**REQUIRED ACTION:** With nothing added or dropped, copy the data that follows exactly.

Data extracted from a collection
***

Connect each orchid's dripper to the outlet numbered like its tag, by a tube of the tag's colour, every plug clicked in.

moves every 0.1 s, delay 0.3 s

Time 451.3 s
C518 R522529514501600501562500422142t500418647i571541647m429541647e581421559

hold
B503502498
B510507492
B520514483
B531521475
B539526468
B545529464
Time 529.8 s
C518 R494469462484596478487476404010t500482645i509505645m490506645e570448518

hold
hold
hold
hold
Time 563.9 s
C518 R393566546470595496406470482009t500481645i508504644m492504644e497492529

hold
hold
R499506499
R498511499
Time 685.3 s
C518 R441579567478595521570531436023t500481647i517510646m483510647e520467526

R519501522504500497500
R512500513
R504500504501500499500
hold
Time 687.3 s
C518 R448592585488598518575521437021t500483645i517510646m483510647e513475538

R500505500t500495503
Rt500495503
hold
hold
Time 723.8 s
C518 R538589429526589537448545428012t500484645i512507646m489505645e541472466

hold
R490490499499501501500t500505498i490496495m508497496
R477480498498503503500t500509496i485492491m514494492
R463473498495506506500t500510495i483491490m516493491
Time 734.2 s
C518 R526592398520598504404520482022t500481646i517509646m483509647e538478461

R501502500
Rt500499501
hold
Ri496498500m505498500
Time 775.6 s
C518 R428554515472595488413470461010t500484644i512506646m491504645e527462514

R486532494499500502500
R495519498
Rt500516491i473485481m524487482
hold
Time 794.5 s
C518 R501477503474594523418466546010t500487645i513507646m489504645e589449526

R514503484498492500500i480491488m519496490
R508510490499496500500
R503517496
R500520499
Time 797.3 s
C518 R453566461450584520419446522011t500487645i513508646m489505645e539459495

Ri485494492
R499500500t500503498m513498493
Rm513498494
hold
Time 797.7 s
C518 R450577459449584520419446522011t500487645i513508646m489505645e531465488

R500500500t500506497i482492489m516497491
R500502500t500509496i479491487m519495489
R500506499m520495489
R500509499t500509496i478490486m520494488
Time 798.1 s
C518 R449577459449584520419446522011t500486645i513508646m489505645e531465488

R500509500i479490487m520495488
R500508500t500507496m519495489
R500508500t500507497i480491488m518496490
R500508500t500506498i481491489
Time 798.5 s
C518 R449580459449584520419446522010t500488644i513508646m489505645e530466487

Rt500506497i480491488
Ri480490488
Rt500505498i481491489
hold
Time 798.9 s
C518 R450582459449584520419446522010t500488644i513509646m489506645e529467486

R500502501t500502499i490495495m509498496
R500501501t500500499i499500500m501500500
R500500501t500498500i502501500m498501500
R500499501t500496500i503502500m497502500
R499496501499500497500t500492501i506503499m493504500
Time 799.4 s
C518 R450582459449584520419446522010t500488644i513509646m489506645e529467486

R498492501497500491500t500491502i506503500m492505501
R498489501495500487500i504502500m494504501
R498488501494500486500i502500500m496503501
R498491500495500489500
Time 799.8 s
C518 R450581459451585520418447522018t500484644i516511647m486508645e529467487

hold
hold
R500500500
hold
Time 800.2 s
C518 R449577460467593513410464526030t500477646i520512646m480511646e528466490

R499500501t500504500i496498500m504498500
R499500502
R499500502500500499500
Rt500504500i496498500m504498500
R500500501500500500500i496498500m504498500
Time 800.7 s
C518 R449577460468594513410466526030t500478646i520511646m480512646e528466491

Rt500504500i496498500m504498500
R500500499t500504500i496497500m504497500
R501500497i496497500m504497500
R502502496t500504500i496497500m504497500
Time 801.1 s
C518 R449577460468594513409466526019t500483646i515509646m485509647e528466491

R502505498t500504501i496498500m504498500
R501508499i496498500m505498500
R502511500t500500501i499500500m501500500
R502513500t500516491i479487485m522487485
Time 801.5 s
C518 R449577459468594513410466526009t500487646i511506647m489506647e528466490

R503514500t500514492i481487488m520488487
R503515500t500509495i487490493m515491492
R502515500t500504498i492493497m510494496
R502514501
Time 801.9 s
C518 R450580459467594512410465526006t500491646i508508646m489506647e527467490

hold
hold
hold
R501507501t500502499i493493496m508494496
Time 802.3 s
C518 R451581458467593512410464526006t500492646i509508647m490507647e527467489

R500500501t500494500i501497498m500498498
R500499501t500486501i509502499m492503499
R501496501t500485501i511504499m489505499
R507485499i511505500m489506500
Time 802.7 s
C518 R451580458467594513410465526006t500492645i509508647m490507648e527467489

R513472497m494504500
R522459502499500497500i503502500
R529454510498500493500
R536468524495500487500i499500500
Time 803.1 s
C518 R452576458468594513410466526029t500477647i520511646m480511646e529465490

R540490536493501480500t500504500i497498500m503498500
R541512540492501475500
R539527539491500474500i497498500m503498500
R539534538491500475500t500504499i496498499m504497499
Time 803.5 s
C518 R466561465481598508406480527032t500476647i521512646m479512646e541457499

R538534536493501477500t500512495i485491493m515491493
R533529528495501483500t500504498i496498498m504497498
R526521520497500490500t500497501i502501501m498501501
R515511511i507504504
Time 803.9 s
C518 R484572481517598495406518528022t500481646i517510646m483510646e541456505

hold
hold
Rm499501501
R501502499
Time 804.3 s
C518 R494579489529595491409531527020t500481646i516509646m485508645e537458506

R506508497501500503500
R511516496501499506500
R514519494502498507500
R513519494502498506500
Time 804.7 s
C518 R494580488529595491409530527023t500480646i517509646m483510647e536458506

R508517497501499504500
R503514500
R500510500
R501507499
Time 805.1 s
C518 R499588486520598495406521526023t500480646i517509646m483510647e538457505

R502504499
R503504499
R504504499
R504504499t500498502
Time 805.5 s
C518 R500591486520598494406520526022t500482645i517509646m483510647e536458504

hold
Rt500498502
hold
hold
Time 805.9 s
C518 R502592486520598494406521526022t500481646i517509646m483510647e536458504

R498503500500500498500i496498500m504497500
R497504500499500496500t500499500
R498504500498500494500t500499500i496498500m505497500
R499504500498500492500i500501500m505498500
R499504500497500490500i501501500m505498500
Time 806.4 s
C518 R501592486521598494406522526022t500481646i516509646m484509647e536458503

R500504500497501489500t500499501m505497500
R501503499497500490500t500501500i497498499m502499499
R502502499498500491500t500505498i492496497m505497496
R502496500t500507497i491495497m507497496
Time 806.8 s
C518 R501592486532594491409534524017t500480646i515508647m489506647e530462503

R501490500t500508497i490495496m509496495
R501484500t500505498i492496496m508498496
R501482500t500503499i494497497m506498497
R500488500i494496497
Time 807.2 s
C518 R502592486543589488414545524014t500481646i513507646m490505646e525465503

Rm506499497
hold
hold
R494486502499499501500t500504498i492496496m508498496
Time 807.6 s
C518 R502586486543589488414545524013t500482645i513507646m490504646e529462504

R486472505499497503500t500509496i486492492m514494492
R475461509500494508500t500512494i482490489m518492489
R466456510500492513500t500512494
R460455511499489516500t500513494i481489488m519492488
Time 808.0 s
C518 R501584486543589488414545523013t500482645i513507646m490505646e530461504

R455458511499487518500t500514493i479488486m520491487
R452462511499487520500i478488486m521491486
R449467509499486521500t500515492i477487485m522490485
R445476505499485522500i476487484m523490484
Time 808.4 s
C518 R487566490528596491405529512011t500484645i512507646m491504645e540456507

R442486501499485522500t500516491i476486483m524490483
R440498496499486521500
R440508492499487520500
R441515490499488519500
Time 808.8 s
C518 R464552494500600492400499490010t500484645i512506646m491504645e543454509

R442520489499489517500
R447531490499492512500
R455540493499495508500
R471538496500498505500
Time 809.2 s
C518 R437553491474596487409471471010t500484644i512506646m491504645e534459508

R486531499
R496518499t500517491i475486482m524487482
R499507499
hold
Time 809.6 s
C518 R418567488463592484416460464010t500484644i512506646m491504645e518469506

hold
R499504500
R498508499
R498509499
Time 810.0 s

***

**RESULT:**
Connect each orchid's dripper to the outlet numbered like its tag, by a tube of the tag's colour, every plug clicked in.

moves every 0.1 s, delay 0.3 s

Time 451.3 s
C518 R522529514501600501562500422142t500418647i571541647m429541647e581421559

hold
B503502498
B510507492
B520514483
B531521475
B539526468
B545529464
Time 529.8 s
C518 R494469462484596478487476404010t500482645i509505645m490506645e570448518

hold
hold
hold
hold
Time 563.9 s
C518 R393566546470595496406470482009t500481645i508504644m492504644e497492529

hold
hold
R499506499
R498511499
Time 685.3 s
C518 R441579567478595521570531436023t500481647i517510646m483510647e520467526

R519501522504500497500
R512500513
R504500504501500499500
hold
Time 687.3 s
C518 R448592585488598518575521437021t500483645i517510646m483510647e513475538

R500505500t500495503
Rt500495503
hold
hold
Time 723.8 s
C518 R538589429526589537448545428012t500484645i512507646m489505645e541472466

hold
R490490499499501501500t500505498i490496495m508497496
R477480498498503503500t500509496i485492491m514494492
R463473498495506506500t500510495i483491490m516493491
Time 734.2 s
C518 R526592398520598504404520482022t500481646i517509646m483509647e538478461

R501502500
Rt500499501
hold
Ri496498500m505498500
Time 775.6 s
C518 R428554515472595488413470461010t500484644i512506646m491504645e527462514

R486532494499500502500
R495519498
Rt500516491i473485481m524487482
hold
Time 794.5 s
C518 R501477503474594523418466546010t500487645i513507646m489504645e589449526

R514503484498492500500i480491488m519496490
R508510490499496500500
R503517496
R500520499
Time 797.3 s
C518 R453566461450584520419446522011t500487645i513508646m489505645e539459495

Ri485494492
R499500500t500503498m513498493
Rm513498494
hold
Time 797.7 s
C518 R450577459449584520419446522011t500487645i513508646m489505645e531465488

R500500500t500506497i482492489m516497491
R500502500t500509496i479491487m519495489
R500506499m520495489
R500509499t500509496i478490486m520494488
Time 798.1 s
C518 R449577459449584520419446522011t500486645i513508646m489505645e531465488

R500509500i479490487m520495488
R500508500t500507496m519495489
R500508500t500507497i480491488m518496490
R500508500t500506498i481491489
Time 798.5 s
C518 R449580459449584520419446522010t500488644i513508646m489505645e530466487

Rt500506497i480491488
Ri480490488
Rt500505498i481491489
hold
Time 798.9 s
C518 R450582459449584520419446522010t500488644i513509646m489506645e529467486

R500502501t500502499i490495495m509498496
R500501501t500500499i499500500m501500500
R500500501t500498500i502501500m498501500
R500499501t500496500i503502500m497502500
R499496501499500497500t500492501i506503499m493504500
Time 799.4 s
C518 R450582459449584520419446522010t500488644i513509646m489506645e529467486

R498492501497500491500t500491502i506503500m492505501
R498489501495500487500i504502500m494504501
R498488501494500486500i502500500m496503501
R498491500495500489500
Time 799.8 s
C518 R450581459451585520418447522018t500484644i516511647m486508645e529467487

hold
hold
R500500500
hold
Time 800.2 s
C518 R449577460467593513410464526030t500477646i520512646m480511646e528466490

R499500501t500504500i496498500m504498500
R499500502
R499500502500500499500
Rt500504500i496498500m504498500
R500500501500500500500i496498500m504498500
Time 800.7 s
C518 R449577460468594513410466526030t500478646i520511646m480512646e528466491

Rt500504500i496498500m504498500
R500500499t500504500i496497500m504497500
R501500497i496497500m504497500
R502502496t500504500i496497500m504497500
Time 801.1 s
C518 R449577460468594513409466526019t500483646i515509646m485509647e528466491

R502505498t500504501i496498500m504498500
R501508499i496498500m505498500
R502511500t500500501i499500500m501500500
R502513500t500516491i479487485m522487485
Time 801.5 s
C518 R449577459468594513410466526009t500487646i511506647m489506647e528466490

R503514500t500514492i481487488m520488487
R503515500t500509495i487490493m515491492
R502515500t500504498i492493497m510494496
R502514501
Time 801.9 s
C518 R450580459467594512410465526006t500491646i508508646m489506647e527467490

hold
hold
hold
R501507501t500502499i493493496m508494496
Time 802.3 s
C518 R451581458467593512410464526006t500492646i509508647m490507647e527467489

R500500501t500494500i501497498m500498498
R500499501t500486501i509502499m492503499
R501496501t500485501i511504499m489505499
R507485499i511505500m489506500
Time 802.7 s
C518 R451580458467594513410465526006t500492645i509508647m490507648e527467489

R513472497m494504500
R522459502499500497500i503502500
R529454510498500493500
R536468524495500487500i499500500
Time 803.1 s
C518 R452576458468594513410466526029t500477647i520511646m480511646e529465490

R540490536493501480500t500504500i497498500m503498500
R541512540492501475500
R539527539491500474500i497498500m503498500
R539534538491500475500t500504499i496498499m504497499
Time 803.5 s
C518 R466561465481598508406480527032t500476647i521512646m479512646e541457499

R538534536493501477500t500512495i485491493m515491493
R533529528495501483500t500504498i496498498m504497498
R526521520497500490500t500497501i502501501m498501501
R515511511i507504504
Time 803.9 s
C518 R484572481517598495406518528022t500481646i517510646m483510646e541456505

hold
hold
Rm499501501
R501502499
Time 804.3 s
C518 R494579489529595491409531527020t500481646i516509646m485508645e537458506

R506508497501500503500
R511516496501499506500
R514519494502498507500
R513519494502498506500
Time 804.7 s
C518 R494580488529595491409530527023t500480646i517509646m483510647e536458506

R508517497501499504500
R503514500
R500510500
R501507499
Time 805.1 s
C518 R499588486520598495406521526023t500480646i517509646m483510647e538457505

R502504499
R503504499
R504504499
R504504499t500498502
Time 805.5 s
C518 R500591486520598494406520526022t500482645i517509646m483510647e536458504

hold
Rt500498502
hold
hold
Time 805.9 s
C518 R502592486520598494406521526022t500481646i517509646m483510647e536458504

R498503500500500498500i496498500m504497500
R497504500499500496500t500499500
R498504500498500494500t500499500i496498500m505497500
R499504500498500492500i500501500m505498500
R499504500497500490500i501501500m505498500
Time 806.4 s
C518 R501592486521598494406522526022t500481646i516509646m484509647e536458503

R500504500497501489500t500499501m505497500
R501503499497500490500t500501500i497498499m502499499
R502502499498500491500t500505498i492496497m505497496
R502496500t500507497i491495497m507497496
Time 806.8 s
C518 R501592486532594491409534524017t500480646i515508647m489506647e530462503

R501490500t500508497i490495496m509496495
R501484500t500505498i492496496m508498496
R501482500t500503499i494497497m506498497
R500488500i494496497
Time 807.2 s
C518 R502592486543589488414545524014t500481646i513507646m490505646e525465503

Rm506499497
hold
hold
R494486502499499501500t500504498i492496496m508498496
Time 807.6 s
C518 R502586486543589488414545524013t500482645i513507646m490504646e529462504

R486472505499497503500t500509496i486492492m514494492
R475461509500494508500t500512494i482490489m518492489
R466456510500492513500t500512494
R460455511499489516500t500513494i481489488m519492488
Time 808.0 s
C518 R501584486543589488414545523013t500482645i513507646m490505646e530461504

R455458511499487518500t500514493i479488486m520491487
R452462511499487520500i478488486m521491486
R449467509499486521500t500515492i477487485m522490485
R445476505499485522500i476487484m523490484
Time 808.4 s
C518 R487566490528596491405529512011t500484645i512507646m491504645e540456507

R442486501499485522500t500516491i476486483m524490483
R440498496499486521500
R440508492499487520500
R441515490499488519500
Time 808.8 s
C518 R464552494500600492400499490010t500484645i512506646m491504645e543454509

R442520489499489517500
R447531490499492512500
R455540493499495508500
R471538496500498505500
Time 809.2 s
C518 R437553491474596487409471471010t500484644i512506646m491504645e534459508

R486531499
R496518499t500517491i475486482m524487482
R499507499
hold
Time 809.6 s
C518 R418567488463592484416460464010t500484644i512506646m491504645e518469506

hold
R499504500
R498508499
R498509499
Time 810.0 s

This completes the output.